Devons nous interroger un philosophe comme Hegel pour réfléchir aux propriétés de la nature comme la continuité ou la discontinuité ? Ne suffit-il pas d’observer scientifiquement les phénomènes physiques ? L’univers est-il un phénomène rationnel ou irrationnel, déterministe ou indéterministe, réversible ou irréversible, fini ou infini, linéaire ou non-linéaire, moniste ou dualiste, réductionniste ou holiste, agissant par action positive ou par négation ? La réponse nécessite une étude scientifique mais aussi une réflexion philosophique. Les concepts qu’utilise la science n’ont pas été cueillis dans la nature mais dans la philosophie. Les paramètres que l’on mesure lors des expériences ont été conçus par les scientifiques et ne sont pas imposés directement par la nature. Les raisonnements sur la nature n’ont pas été écrits sous la dictée des conditions naturelles mais dans celles de la pensée humaine. La science examine le monde, mais elle est obligée de supputer, de raisonner, de bâtir des mécanismes de pensée que la nature n’a pas directement dictés. Certains auteurs continuent à prétendre que la science de la nature, ou que la mathématique, est fondée sur des propositions indiscutables. C’est faux. La science de la nature n’est pas nécessairement plus objective que les autres domaines de la pensée et de la société humaine. Même les éléments de sciences apparemment les plus indépendants de la pensée et les sciences apparemment indépendantes des objets de la nature, comme les mathématiques, ne le sont pas. Beaucoup affirment qu’Hegel lui-même ne pourrait pas contredire que « un plus un égale deux ». Et pourtant, le nombre « un » est déjà un concept philosophique et non une simple observation de la nature. Et dans la nature, un plus un peut faire plus que deux ! Les sciences s’appuient sur un grand nombre d’a priori philosophiques, sans nécessairement en avoir conscience, ni les remettre régulièrement en question. Même si les sciences sont réputées objectives, nous avons absolument besoin de concepts philosophiques pour raisonner.

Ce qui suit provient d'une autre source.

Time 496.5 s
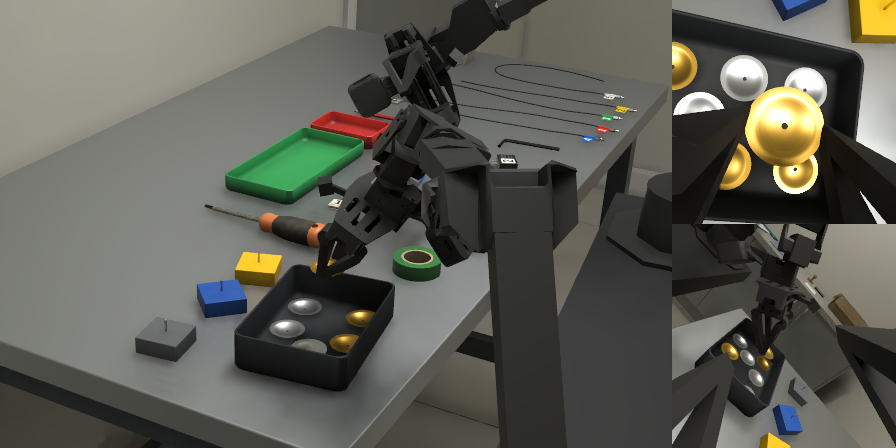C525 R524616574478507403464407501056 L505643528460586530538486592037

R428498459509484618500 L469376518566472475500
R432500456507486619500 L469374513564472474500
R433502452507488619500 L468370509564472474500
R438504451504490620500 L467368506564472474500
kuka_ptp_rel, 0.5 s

Continu ou discontinu, gradualiste ou saltationniste, voilà deux autres questions philosophiques que nous posons à l’univers. Prétendre que le gradualisme et le continuisme, selon lesquels le monde évolue doucement et régulièrement, seraient des constatations issues directement de l’observation est aussi faux que d’affirmer que ce serait la discontinuité qui fonderait l’univers de façon évidente. Au fait, pourquoi le monde ne serait-il pas parfois continu et, à d’autres moments, discontinu ? C’est un problème que nous allons également examiner et nous constaterons que les deux conceptions sont antithétiques : l’univers est continu ou discontinu mais pas l’un des deux suivant les circonstances. Le préjugé selon lequel « la nature ne fait pas de bonds » a été considéré longtemps comme une évidence sans même qu’il y ait des preuves scientifiques et a été ouvertement présenté par les scientifiques eux-mêmes comme un choix philosophique. Un des arguments de Lyell, en faveur du graduel et de la continu, dans ses « Principes de géologie » est justement le manque de connaissance : « Dans notre ignorance de l’origine et de la nature du feu volcanique, il semble plus conforme à la prudence philosophique de croire qu’il n’y a point d’instabilité dans cette partie du système terrestre. »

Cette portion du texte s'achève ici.